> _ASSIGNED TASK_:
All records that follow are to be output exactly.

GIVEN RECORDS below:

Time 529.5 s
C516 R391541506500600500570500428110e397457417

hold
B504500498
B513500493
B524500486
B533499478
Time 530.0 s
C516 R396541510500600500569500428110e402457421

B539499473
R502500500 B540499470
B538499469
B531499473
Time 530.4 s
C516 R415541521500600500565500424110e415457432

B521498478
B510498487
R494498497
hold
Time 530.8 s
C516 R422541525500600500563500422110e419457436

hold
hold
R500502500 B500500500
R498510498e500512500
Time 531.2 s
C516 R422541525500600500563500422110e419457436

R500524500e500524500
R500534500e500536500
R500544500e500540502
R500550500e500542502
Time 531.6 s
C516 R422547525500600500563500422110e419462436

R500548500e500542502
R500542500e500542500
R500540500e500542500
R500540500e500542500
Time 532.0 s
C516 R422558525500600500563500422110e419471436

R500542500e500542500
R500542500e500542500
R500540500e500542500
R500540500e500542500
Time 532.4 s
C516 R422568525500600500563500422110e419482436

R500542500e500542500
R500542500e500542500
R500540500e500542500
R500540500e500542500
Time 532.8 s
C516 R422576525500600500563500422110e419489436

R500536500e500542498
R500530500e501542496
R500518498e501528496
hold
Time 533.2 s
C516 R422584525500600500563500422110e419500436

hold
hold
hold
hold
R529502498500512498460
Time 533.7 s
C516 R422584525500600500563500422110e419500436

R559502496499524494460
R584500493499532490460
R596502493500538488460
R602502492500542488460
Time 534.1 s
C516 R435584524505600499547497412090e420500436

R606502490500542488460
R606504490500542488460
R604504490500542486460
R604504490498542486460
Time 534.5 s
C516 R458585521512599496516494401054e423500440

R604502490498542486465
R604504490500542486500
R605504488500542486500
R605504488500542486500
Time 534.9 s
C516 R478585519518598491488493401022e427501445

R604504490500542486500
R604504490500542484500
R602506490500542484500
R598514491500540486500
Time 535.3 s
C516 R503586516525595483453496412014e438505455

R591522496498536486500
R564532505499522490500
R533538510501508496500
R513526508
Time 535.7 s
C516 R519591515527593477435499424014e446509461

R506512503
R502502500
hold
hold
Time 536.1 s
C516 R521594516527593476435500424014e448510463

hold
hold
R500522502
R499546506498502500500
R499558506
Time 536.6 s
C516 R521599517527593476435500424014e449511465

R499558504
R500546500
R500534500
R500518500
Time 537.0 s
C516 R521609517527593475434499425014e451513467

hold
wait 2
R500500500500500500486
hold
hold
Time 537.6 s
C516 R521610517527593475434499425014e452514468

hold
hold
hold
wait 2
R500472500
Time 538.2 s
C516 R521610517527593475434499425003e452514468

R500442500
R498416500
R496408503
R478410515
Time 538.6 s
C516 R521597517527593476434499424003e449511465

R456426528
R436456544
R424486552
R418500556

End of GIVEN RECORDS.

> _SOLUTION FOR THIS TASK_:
Time 529.5 s
C516 R391541506500600500570500428110e397457417

hold
B504500498
B513500493
B524500486
B533499478
Time 530.0 s
C516 R396541510500600500569500428110e402457421

B539499473
R502500500 B540499470
B538499469
B531499473
Time 530.4 s
C516 R415541521500600500565500424110e415457432

B521498478
B510498487
R494498497
hold
Time 530.8 s
C516 R422541525500600500563500422110e419457436

hold
hold
R500502500 B500500500
R498510498e500512500
Time 531.2 s
C516 R422541525500600500563500422110e419457436

R500524500e500524500
R500534500e500536500
R500544500e500540502
R500550500e500542502
Time 531.6 s
C516 R422547525500600500563500422110e419462436

R500548500e500542502
R500542500e500542500
R500540500e500542500
R500540500e500542500
Time 532.0 s
C516 R422558525500600500563500422110e419471436

R500542500e500542500
R500542500e500542500
R500540500e500542500
R500540500e500542500
Time 532.4 s
C516 R422568525500600500563500422110e419482436

R500542500e500542500
R500542500e500542500
R500540500e500542500
R500540500e500542500
Time 532.8 s
C516 R422576525500600500563500422110e419489436

R500536500e500542498
R500530500e501542496
R500518498e501528496
hold
Time 533.2 s
C516 R422584525500600500563500422110e419500436

hold
hold
hold
hold
R529502498500512498460
Time 533.7 s
C516 R422584525500600500563500422110e419500436

R559502496499524494460
R584500493499532490460
R596502493500538488460
R602502492500542488460
Time 534.1 s
C516 R435584524505600499547497412090e420500436

R606502490500542488460
R606504490500542488460
R604504490500542486460
R604504490498542486460
Time 534.5 s
C516 R458585521512599496516494401054e423500440

R604502490498542486465
R604504490500542486500
R605504488500542486500
R605504488500542486500
Time 534.9 s
C516 R478585519518598491488493401022e427501445

R604504490500542486500
R604504490500542484500
R602506490500542484500
R598514491500540486500
Time 535.3 s
C516 R503586516525595483453496412014e438505455

R591522496498536486500
R564532505499522490500
R533538510501508496500
R513526508
Time 535.7 s
C516 R519591515527593477435499424014e446509461

R506512503
R502502500
hold
hold
Time 536.1 s
C516 R521594516527593476435500424014e448510463

hold
hold
R500522502
R499546506498502500500
R499558506
Time 536.6 s
C516 R521599517527593476435500424014e449511465

R499558504
R500546500
R500534500
R500518500
Time 537.0 s
C516 R521609517527593475434499425014e451513467

hold
wait 2
R500500500500500500486
hold
hold
Time 537.6 s
C516 R521610517527593475434499425014e452514468

hold
hold
hold
wait 2
R500472500
Time 538.2 s
C516 R521610517527593475434499425003e452514468

R500442500
R498416500
R496408503
R478410515
Time 538.6 s
C516 R521597517527593476434499424003e449511465

R456426528
R436456544
R424486552
R418500556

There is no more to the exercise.